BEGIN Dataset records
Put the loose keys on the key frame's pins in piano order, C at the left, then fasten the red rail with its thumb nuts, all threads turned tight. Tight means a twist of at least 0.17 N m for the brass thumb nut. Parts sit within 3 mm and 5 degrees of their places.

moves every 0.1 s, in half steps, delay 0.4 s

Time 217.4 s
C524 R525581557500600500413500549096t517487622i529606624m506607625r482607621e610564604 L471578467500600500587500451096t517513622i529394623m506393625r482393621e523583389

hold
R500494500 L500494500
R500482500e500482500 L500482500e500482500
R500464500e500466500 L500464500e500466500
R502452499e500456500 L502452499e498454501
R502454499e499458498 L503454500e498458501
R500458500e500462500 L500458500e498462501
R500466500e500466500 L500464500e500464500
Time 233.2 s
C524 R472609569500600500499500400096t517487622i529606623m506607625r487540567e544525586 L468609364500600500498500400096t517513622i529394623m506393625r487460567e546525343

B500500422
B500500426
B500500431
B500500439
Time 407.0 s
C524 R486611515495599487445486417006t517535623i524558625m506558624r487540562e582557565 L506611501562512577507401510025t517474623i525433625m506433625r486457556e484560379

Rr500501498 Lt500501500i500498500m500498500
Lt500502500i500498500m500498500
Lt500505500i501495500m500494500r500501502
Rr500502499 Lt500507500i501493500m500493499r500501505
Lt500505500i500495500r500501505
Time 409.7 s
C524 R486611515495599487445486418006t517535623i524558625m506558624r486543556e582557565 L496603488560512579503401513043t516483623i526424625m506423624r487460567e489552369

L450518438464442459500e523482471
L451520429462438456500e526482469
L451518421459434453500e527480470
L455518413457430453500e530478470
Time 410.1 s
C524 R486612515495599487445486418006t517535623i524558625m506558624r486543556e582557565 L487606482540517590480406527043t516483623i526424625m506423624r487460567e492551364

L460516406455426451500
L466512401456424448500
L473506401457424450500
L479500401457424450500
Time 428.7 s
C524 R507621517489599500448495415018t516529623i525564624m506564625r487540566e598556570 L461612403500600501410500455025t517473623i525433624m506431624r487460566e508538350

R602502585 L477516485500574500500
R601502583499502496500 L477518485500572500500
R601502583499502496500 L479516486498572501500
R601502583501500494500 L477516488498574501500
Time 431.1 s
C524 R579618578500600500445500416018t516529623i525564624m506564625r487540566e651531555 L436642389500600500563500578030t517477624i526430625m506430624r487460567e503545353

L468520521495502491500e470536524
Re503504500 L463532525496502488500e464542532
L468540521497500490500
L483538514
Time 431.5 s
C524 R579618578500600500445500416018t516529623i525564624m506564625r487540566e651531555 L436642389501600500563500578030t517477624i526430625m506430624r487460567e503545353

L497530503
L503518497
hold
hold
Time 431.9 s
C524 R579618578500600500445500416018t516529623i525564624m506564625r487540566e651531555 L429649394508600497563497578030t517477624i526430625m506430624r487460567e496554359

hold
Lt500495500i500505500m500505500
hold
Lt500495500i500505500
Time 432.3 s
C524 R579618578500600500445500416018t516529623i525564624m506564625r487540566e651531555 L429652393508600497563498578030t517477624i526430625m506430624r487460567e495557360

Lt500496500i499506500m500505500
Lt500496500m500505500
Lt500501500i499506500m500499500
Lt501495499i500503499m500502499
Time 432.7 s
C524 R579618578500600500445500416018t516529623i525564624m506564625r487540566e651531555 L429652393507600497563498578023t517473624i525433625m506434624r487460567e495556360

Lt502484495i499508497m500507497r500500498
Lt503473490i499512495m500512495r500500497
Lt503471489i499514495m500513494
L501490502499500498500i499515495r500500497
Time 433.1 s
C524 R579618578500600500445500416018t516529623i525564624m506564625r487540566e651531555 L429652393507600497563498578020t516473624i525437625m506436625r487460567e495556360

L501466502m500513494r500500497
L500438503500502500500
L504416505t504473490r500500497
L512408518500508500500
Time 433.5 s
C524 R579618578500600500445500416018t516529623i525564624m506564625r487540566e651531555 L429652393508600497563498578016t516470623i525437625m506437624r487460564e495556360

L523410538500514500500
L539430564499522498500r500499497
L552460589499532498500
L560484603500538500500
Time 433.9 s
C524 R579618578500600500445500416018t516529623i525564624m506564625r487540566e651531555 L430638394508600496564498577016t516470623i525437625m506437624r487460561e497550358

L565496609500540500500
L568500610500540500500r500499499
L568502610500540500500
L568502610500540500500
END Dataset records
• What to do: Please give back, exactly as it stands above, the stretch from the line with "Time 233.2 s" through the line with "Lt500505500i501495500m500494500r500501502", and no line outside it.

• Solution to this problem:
Time 233.2 s
C524 R472609569500600500499500400096t517487622i529606623m506607625r487540567e544525586 L468609364500600500498500400096t517513622i529394623m506393625r487460567e546525343

B500500422
B500500426
B500500431
B500500439
Time 407.0 s
C524 R486611515495599487445486417006t517535623i524558625m506558624r487540562e582557565 L506611501562512577507401510025t517474623i525433625m506433625r486457556e484560379

Rr500501498 Lt500501500i500498500m500498500
Lt500502500i500498500m500498500
Lt500505500i501495500m500494500r500501502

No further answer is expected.